The West Coast Sentinel is a weekly newspaper published Thursdays in Ceduna, South Australia. It was founded in mid-1912, and has been published continuously since then. It was later sold to Rural Press, previously owned by Fairfax Media, but now an Australian media company trading as Australian Community Media.

==History==
The West Coast Sentinel (subtitled: "circulating throughout the Great West Coast. Eyre's Peninsula") began publication in Streaky Bay on Friday 28 June 1912. At the time, its publishers hoped that the paper's reach would extend beyond its initial region stating, "...although the journal is to be published at Streaky Bay it will serve the whole West Coast, and endeavor to safeguard interests and foster development of the smallest, equally the largest town or settlement".

On 25 April 1925, the title of the newspaper was simplified to West Coast Sentinel, with a subtitle that read "A Weekly Paper alive to the needs of the West Coast." and a subtitle that read: "The only paper published on the great West Coast of S.A." In 1930, due to pressures from the Great Depression, the newspaper absorbed the Western Mail (13 July 1928 - 25 December 1930), which was printed by A.C. Lawrie. In addition, the newspaper also printed the short-lived Eyre Peninsula Rural Chronicle (1987–1990), and a sister publication, the Peninsula Farmer, in conjunction with the Port Lincoln Times.
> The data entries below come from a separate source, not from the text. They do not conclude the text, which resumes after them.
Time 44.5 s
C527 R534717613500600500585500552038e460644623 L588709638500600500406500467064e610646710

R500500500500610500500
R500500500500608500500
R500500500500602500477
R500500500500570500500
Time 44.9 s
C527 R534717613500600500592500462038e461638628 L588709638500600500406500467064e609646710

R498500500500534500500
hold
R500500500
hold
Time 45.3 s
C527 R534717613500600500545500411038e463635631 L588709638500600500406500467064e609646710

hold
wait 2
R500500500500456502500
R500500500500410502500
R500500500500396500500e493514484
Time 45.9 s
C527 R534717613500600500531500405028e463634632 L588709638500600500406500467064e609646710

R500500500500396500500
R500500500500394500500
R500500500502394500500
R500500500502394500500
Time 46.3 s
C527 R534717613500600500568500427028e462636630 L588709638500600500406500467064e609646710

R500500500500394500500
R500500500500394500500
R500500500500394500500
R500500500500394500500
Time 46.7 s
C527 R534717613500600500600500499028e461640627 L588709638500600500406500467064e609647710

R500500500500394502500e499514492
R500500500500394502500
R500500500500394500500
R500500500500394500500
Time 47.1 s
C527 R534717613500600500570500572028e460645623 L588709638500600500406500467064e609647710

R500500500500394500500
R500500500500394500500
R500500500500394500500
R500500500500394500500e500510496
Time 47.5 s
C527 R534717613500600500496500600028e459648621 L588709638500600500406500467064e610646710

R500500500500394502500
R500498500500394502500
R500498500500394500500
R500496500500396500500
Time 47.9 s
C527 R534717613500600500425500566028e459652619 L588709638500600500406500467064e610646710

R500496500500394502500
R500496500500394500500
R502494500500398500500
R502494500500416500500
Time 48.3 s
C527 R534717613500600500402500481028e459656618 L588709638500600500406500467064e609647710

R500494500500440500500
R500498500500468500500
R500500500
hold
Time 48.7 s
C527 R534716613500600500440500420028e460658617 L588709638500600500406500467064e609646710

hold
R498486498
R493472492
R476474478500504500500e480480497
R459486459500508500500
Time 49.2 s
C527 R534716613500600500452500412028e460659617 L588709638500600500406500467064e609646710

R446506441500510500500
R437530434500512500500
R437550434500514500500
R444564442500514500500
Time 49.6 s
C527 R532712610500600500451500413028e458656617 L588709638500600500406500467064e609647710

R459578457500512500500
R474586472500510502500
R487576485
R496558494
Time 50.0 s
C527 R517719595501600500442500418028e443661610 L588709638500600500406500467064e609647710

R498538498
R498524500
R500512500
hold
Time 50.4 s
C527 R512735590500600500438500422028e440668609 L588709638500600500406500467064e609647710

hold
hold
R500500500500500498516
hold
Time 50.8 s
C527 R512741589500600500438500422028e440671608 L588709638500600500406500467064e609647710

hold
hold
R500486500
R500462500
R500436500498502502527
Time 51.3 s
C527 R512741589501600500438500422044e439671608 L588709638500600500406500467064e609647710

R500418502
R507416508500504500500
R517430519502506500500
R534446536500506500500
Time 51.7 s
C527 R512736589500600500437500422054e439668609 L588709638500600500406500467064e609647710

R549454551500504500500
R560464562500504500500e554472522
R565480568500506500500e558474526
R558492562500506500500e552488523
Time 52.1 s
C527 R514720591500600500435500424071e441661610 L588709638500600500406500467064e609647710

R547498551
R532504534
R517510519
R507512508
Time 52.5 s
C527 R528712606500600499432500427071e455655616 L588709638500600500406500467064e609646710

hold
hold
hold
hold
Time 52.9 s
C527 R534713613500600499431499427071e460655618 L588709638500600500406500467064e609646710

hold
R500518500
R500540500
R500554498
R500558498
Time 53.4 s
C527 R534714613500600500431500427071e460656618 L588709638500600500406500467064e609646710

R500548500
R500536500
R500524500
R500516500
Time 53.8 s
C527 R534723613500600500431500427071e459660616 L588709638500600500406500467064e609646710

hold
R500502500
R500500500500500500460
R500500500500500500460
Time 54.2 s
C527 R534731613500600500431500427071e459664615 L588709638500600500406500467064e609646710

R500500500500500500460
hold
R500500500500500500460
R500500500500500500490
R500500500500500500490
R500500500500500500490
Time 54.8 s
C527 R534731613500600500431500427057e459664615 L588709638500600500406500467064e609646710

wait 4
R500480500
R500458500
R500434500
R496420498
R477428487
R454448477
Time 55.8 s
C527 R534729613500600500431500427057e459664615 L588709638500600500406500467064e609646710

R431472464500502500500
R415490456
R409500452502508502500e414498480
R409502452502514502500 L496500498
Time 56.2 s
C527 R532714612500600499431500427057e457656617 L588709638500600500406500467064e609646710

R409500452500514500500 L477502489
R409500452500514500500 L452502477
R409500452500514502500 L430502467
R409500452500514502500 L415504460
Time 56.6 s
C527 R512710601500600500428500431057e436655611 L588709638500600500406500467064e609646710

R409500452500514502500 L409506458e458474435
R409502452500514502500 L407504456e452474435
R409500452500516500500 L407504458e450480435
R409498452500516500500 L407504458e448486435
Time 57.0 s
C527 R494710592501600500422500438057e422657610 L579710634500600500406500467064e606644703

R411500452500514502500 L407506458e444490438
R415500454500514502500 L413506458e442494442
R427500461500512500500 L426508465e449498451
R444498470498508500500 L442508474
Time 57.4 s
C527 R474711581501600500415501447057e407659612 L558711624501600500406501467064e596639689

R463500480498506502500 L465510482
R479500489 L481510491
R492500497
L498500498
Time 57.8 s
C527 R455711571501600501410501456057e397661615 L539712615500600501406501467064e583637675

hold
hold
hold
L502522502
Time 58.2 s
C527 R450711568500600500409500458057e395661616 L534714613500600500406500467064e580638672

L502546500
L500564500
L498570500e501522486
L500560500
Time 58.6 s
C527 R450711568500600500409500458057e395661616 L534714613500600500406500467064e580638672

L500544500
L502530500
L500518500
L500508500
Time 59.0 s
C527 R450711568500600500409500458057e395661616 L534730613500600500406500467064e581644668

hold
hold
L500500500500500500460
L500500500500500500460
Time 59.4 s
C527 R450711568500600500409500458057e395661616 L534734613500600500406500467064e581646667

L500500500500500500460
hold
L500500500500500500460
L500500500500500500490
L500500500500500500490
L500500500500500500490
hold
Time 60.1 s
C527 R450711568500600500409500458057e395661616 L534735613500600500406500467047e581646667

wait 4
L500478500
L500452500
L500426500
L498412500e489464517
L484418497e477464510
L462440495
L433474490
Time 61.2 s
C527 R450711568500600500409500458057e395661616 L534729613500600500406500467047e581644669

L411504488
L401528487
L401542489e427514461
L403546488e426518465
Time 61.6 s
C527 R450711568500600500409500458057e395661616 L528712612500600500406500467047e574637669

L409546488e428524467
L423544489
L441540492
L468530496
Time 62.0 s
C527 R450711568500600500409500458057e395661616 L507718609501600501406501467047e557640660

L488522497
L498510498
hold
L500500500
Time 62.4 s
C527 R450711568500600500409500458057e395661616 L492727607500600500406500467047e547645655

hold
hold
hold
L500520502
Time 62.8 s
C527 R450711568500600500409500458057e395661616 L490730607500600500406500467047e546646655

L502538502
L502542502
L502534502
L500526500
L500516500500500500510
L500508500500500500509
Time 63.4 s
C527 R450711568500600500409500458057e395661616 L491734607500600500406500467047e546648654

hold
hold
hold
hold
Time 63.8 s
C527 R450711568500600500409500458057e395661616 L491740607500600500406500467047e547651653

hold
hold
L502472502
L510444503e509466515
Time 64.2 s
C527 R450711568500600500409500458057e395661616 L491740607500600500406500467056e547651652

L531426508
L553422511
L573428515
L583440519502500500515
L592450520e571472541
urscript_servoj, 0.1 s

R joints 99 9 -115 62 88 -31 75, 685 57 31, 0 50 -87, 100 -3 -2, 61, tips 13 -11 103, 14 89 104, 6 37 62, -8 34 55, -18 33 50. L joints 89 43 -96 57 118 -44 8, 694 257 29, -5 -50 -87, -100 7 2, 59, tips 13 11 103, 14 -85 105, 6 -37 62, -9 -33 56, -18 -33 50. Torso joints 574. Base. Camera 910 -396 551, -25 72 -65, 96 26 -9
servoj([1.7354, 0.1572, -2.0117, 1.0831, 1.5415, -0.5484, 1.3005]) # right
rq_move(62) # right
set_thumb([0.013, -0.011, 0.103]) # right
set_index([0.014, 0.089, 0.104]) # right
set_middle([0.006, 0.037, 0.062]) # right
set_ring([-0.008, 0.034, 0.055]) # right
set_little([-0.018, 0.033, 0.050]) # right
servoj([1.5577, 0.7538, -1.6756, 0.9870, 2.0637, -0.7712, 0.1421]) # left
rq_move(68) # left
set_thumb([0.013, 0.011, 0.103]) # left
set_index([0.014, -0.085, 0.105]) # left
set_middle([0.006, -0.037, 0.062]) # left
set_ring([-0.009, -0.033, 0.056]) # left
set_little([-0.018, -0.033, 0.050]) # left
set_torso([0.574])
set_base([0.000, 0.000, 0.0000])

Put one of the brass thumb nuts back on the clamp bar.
Alongside many other rural publications in Australia, the newspaper was a member of Fairfax Media Limited.

==Distribution==
The newspaper is published every Thursday, a print run of approximately 3,000 copies which are sold across the Eyre Peninsula and Far West including: Ceduna, Streaky Bay, Wudinna, Elliston, Yalata, Nundroo, Penong, Thevenard, Smoky Bay, Port Kenny, Venus Bay, Wirrulla, Poochera, Minnipa, and Kyancutta. It has a claimed average weekly readership of 5,600. Like other Rural Press publications, the newspaper is also available online.

==Digitisation==
Australian National Library carries images and text versions of the newspaper from 1912 to 1954, accessible using Trove, the on-line newspaper retrieval service.